Cappelli: Why post-COVID remote may not be as rosy as you think
Discussions about work-from-home policies simply will not stop—and for good reasons.
First, the deadlines for employers to make decisions about remote policies keep getting pushed back. Remember when there was some consensus that we would be back in the office by Labor Day—and we meant Labor Day 2020?? The new and more infectious Delta variant of COVID-19 is pushing new cases back up among non-vaccinated communities. We aren’t sure now how long the immunity from vaccinations lasts. Some urban communities, including mine, are recommending masks again for indoor events. In this context, bringing people back to the office does not yet seem like a good idea, so there is no pressure to set permanent work-from-home policies in the short term.
Second, everyone is waiting to see what everyone else is going to do. Within communities, there is some consensus: The New York banks are telling all their employees to return, the Silicon Valley tech companies have made commitments to remote work. Many others are talking about a hybrid model, but there are so many possible varieties of this format that it doesn’t mean much to say you will have a hybrid approach. It is reasonable in this case to not be the nail standing up—especially if you don’t want to make your employees do something they don’t want to do, as competitors for your talent are heading in the other direction.
But here is the big reason we should keep talking about and particularly thinking about work-from-home policies: We do not have much of an idea about how they will work. It just so happens that I have written a little book about this—you knew that was coming, right?—and here is the heart of the problem in two parts.
The first is, we really don’t know how well work-from-home actually performed during the pandemic because so many other things were going on at the same time that affected performance. Many businesses did well, in part because the economy was awash in fiscal stimulus money. Most employers report that their remote employees performed well but so did the on-site employees, whom we were applauding as downright heroic. Employees were also pulling together in the crisis, in some cases to save their employers, in most cases to save their jobs, and in virtually all cases to keep the lights on in society during what could otherwise have been a disastrous time. That’s pretty motivating.

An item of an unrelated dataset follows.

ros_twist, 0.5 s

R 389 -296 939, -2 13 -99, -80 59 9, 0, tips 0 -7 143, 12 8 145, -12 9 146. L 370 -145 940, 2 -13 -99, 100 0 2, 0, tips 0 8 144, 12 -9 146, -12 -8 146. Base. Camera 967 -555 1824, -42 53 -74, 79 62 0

There was something else going on that was very important and that we have paid little attention to: Management changed. In many organizations, leaders asked employees for help. In most, they pulled back on micro-managing—because they couldn’t do it remotely—and empowered employees by default to take more control over how they performed their tasks, especially making decisions about when to do which ones. In a few cases, supervisors were pushed to check in with employees and have serious conversations about how work was going. When we see subordinates every day, we may imagine we are in touch with them, but of course, that is not the case.
You get the idea. It is easy to think that simply allowing people to stay home caused things to go just as well as during the pandemic, but there were far too many things going on to think that just being out of the office by itself was the cause.

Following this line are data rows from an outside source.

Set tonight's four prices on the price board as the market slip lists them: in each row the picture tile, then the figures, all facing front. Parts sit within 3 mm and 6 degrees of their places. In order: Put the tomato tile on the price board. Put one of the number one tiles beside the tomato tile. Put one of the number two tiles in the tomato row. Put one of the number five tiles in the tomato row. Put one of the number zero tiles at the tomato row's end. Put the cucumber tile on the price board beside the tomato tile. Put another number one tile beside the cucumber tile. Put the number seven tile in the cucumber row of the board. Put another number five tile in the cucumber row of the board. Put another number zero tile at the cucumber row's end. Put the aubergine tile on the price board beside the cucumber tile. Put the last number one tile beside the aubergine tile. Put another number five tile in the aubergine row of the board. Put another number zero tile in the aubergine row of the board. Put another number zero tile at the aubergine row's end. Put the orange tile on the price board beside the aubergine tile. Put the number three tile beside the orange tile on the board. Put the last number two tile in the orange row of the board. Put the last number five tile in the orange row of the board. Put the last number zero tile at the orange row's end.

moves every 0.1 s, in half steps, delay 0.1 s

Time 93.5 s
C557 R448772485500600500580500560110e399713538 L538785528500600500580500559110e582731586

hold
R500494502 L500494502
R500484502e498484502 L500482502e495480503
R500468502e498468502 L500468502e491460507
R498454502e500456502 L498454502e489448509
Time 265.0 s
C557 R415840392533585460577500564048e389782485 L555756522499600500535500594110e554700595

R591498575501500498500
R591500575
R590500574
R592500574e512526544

It’s a huge leap to assume things will continue to go as they have been with work-from-home after the pandemic. All the pandemic-related factors above go away. We will no longer all be pulling together, driven by all facing the same big challenges. The crisis that made that happen will be over, and now we will be even more divided if we have some workers home and some in the office, as most of the hybrid models imply. Another important difference is that we went into the pandemic with employees who mostly knew each other from face-to-face contact. Now, we have at least some fellow employees whom we have never met in person and going forward in a work-from-home context, new hires will not have that same face-to-face background experience, even in hybrid offices, because they just won’t be together as much.
Then, there are issues about work-from-home that most employers have not thought through completely—and some haven’t thought about at all. For example, how do we decide who gets to keep working from home, especially if we think that we should now have more people in the office? Is it based on prior performance? Do local managers get to decide? It is such a perk and so valuable for some people that you can expect more litigation around access. How will supervisors go about managing two groups of subordinates, one in the office more or less all the time, one in the office less, or perhaps hardly at all? Treating otherwise equal employees differently may be necessary, but it is a huge challenge for equity issues.
Here’s the last issue to think about for now: Human resource professionals know that few things are as difficult as pulling back a popular perk or practice, so the possibility of a mistake—rolling out a work-from-home policy that isn’t succeeding and then having to roll it back—comes with really big consequences.
So, this is an issue we had better keep mulling over until we figure it out.